Radiologist Interaction with AI-Generated Preliminary Reports: A Longitudinal Multi-Reader Study.
Authors
Affiliations (3)
Affiliations (3)
- Mass General Brigham, Department of Radiology. Electronic address: [email protected].
- Asan Medical Center, Department of Radiology.
- Mass General Brigham, Department of Radiology.
Abstract
To investigate the integration of multimodal AI-generated reports into radiology workflow over time, focusing on their impact on efficiency, acceptability, and report quality. A multicase, multireader study involved 756 publicly available chest radiographs interpreted by five radiologists using preliminary reports generated by a radiology-specific multimodal AI model, divided into seven sequential batches of 108 radiographs each. Two thoracic radiologists assessed the final reports using RADPEER criteria for agreement and 5-point Likert scale for quality. Reading times, rate of acceptance without modification, agreement, and quality scores were measured, with statistical analyses evaluating trends across seven sequential batches. Radiologists' reading times for chest radiographs decreased from 25.8 seconds in Batch 1 to 19.3 seconds in Batch 7 (p < .001). Acceptability increased from 54.6% to 60.2% (p < .001), with normal chest radiographs demonstrating high rates (68.9%) compared to abnormal chest radiographs (52.6%; p < .001).

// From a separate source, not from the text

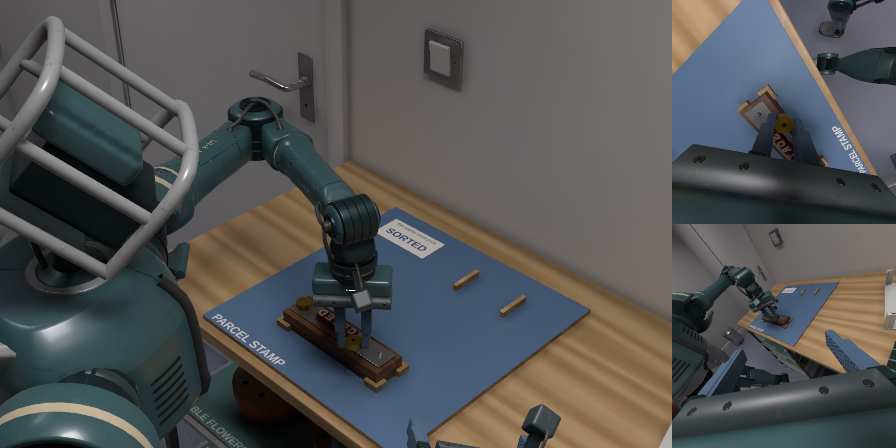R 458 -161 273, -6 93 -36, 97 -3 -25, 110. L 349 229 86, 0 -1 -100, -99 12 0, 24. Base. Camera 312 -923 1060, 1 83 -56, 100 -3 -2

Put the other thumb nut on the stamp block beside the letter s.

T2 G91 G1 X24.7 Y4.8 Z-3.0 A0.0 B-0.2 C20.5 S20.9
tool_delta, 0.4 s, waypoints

Median agreement and quality scores remained stable for normal chest radiographs but varied significantly for abnormal chest radiographs (ps < .05). The introduction of AI-generated reports improved efficiency of chest radiograph interpretation, acceptability increased over time. However, agreement and quality scores showed variability, particularly in abnormal cases, emphasizing the need for oversight in the interpretation of complex chest radiographs.